Segundo Alexandre, os quadros clínicos mais comuns em crianças são os respiratórios. Para definir como proceder em cada situação, ele destaca a importância da observação.
“A primeira coisa é o olhar do pai e da mãe, que conhece o filho e sabe quando ele tá ruim. Porque resfriado a criança já teve várias vezes ao longo da vida.
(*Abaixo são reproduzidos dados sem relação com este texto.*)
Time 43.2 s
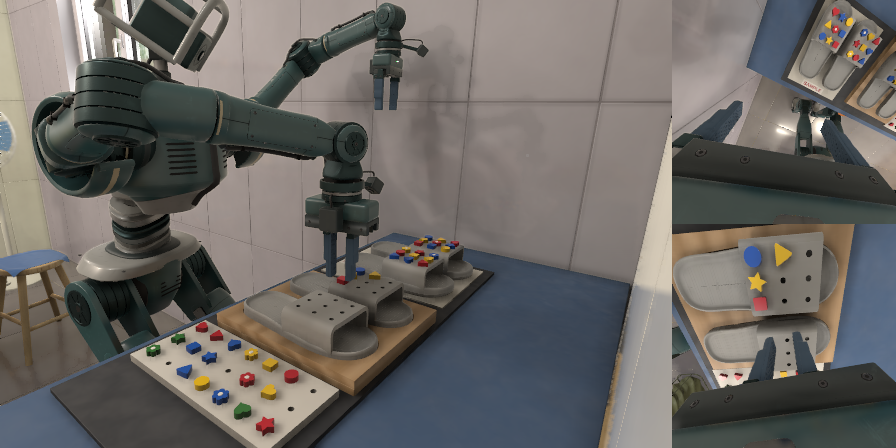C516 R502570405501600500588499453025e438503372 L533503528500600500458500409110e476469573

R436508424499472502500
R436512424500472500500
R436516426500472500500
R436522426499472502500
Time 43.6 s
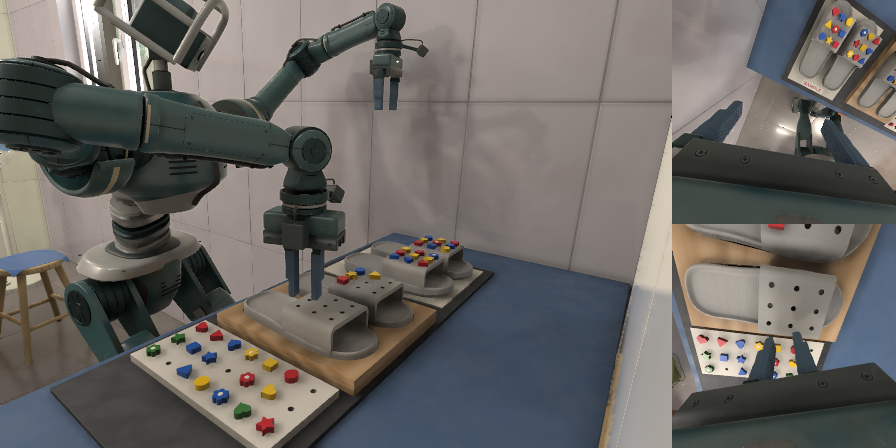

Mas tem um dia que é mais esquisito, que ela está mais cansada que o habitual, que está prostada, não passou a febre, a criança não se levanta, continua no sofá, está pálida. [Neste caso] tem que trazer”, exemplificou.
O especialista também aponta sintomas que indicam a necessidade de procurar uma unidade de saúde:
- Febre que persiste por mais de 48 a 72 horas
- Lábios roxos
- Respiração ofegante
- A criança faz força para respirar, e a pele afunda na região da fúrcula ou das costelas

O médico ainda alerta para casos de repetição, destacando que pneumonia e infecções de ouvido, por exemplo, não devem ocorrer com frequência. Caso se repitam, é necessário procurar um posto de saúde para avaliação.
Quando não levar para atendimento
O pediatra observa que há situações em que é possível acompanhar a evolução do quadro e adotar medidas em casa.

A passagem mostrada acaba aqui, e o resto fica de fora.